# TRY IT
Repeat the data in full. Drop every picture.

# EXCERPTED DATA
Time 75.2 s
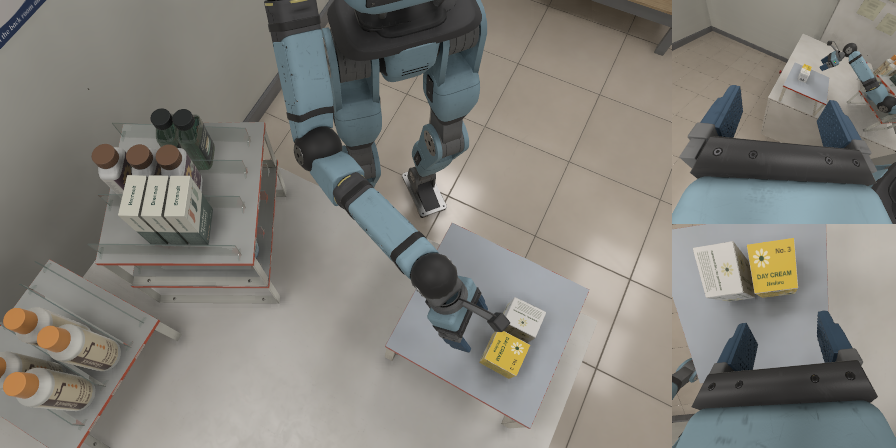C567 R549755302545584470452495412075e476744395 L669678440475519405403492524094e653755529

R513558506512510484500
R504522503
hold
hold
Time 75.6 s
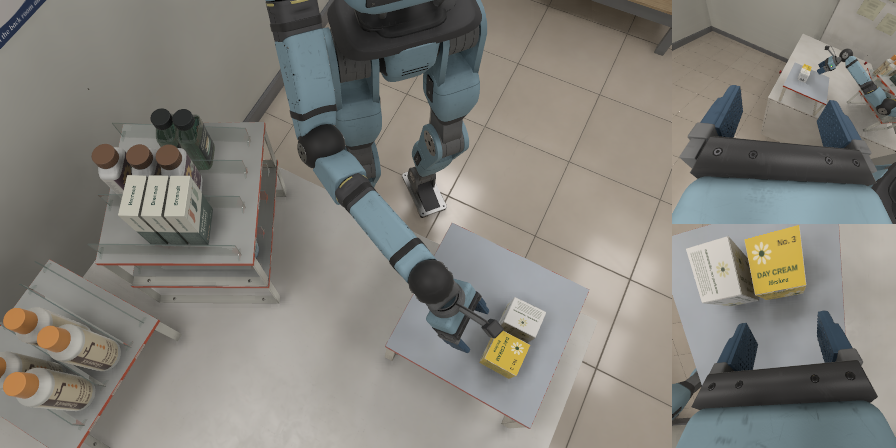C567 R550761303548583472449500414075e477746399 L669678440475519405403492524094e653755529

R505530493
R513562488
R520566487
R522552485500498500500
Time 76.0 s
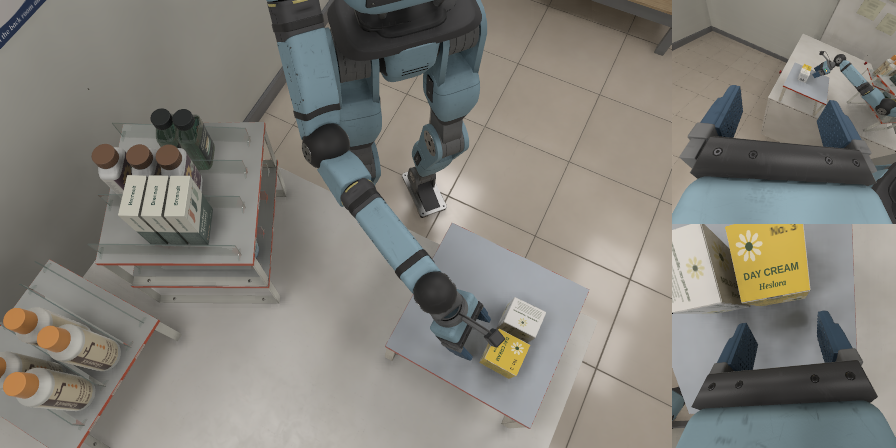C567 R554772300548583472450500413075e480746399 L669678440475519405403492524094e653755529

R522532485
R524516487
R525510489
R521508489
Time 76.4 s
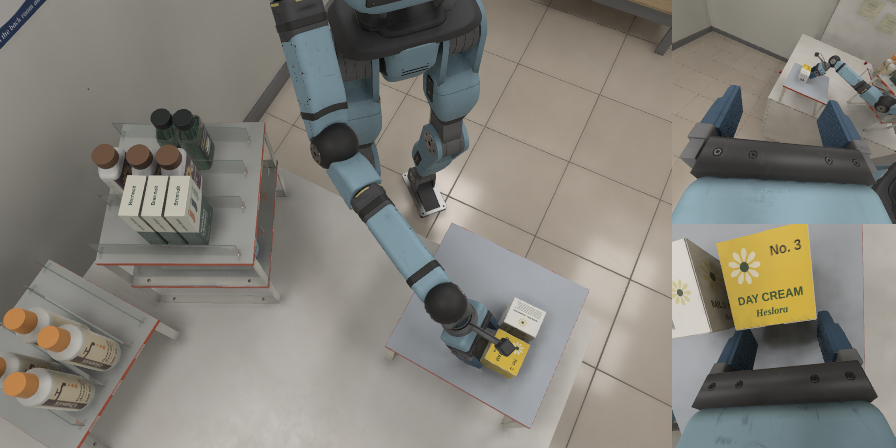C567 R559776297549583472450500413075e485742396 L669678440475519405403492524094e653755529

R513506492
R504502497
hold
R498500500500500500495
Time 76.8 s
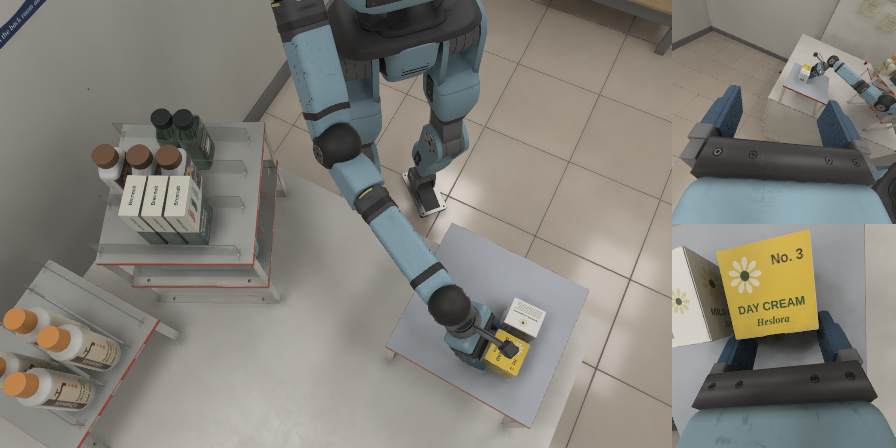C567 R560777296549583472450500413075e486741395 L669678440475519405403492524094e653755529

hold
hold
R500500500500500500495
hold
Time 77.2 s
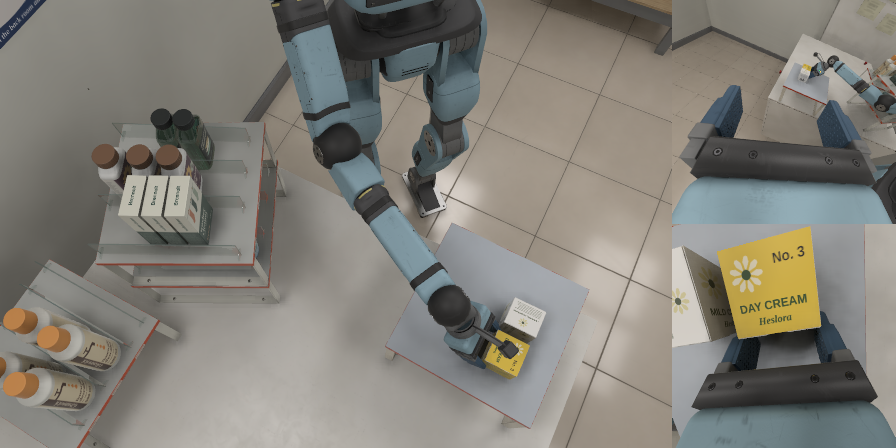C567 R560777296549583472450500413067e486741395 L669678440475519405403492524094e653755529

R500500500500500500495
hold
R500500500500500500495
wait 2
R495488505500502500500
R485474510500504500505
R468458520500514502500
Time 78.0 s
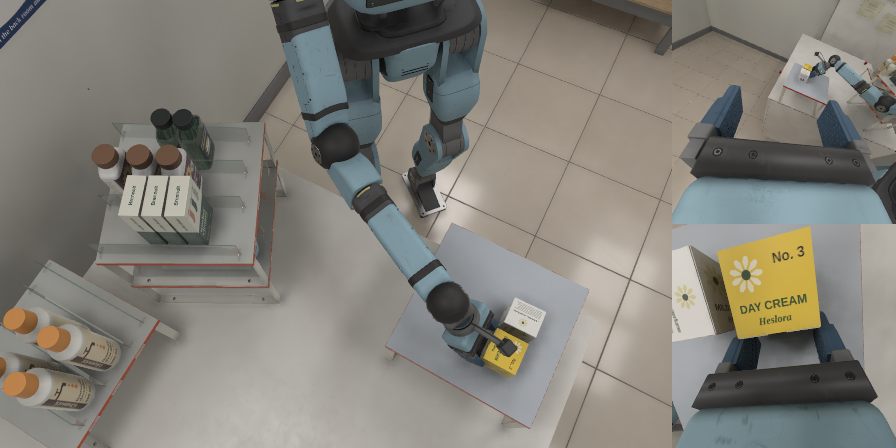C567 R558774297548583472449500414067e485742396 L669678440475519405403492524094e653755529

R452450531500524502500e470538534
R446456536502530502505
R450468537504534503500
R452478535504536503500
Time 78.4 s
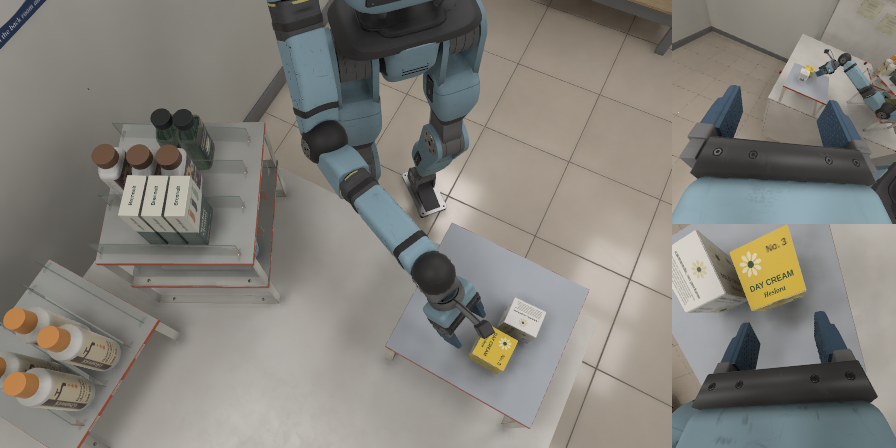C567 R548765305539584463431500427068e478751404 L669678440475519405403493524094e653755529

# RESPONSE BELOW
Time 75.2 s
C567 R549755302545584470452495412075e476744395 L669678440475519405403492524094e653755529

R513558506512510484500
R504522503
hold
hold
Time 75.6 s
C567 R550761303548583472449500414075e477746399 L669678440475519405403492524094e653755529

R505530493
R513562488
R520566487
R522552485500498500500
Time 76.0 s
C567 R554772300548583472450500413075e480746399 L669678440475519405403492524094e653755529

R522532485
R524516487
R525510489
R521508489
Time 76.4 s
C567 R559776297549583472450500413075e485742396 L669678440475519405403492524094e653755529

R513506492
R504502497
hold
R498500500500500500495
Time 76.8 s
C567 R560777296549583472450500413075e486741395 L669678440475519405403492524094e653755529

hold
hold
R500500500500500500495
hold
Time 77.2 s
C567 R560777296549583472450500413067e486741395 L669678440475519405403492524094e653755529

R500500500500500500495
hold
R500500500500500500495
wait 2
R495488505500502500500
R485474510500504500505
R468458520500514502500
Time 78.0 s
C567 R558774297548583472449500414067e485742396 L669678440475519405403492524094e653755529

R452450531500524502500e470538534
R446456536502530502505
R450468537504534503500
R452478535504536503500
Time 78.4 s
C567 R548765305539584463431500427068e478751404 L669678440475519405403493524094e653755529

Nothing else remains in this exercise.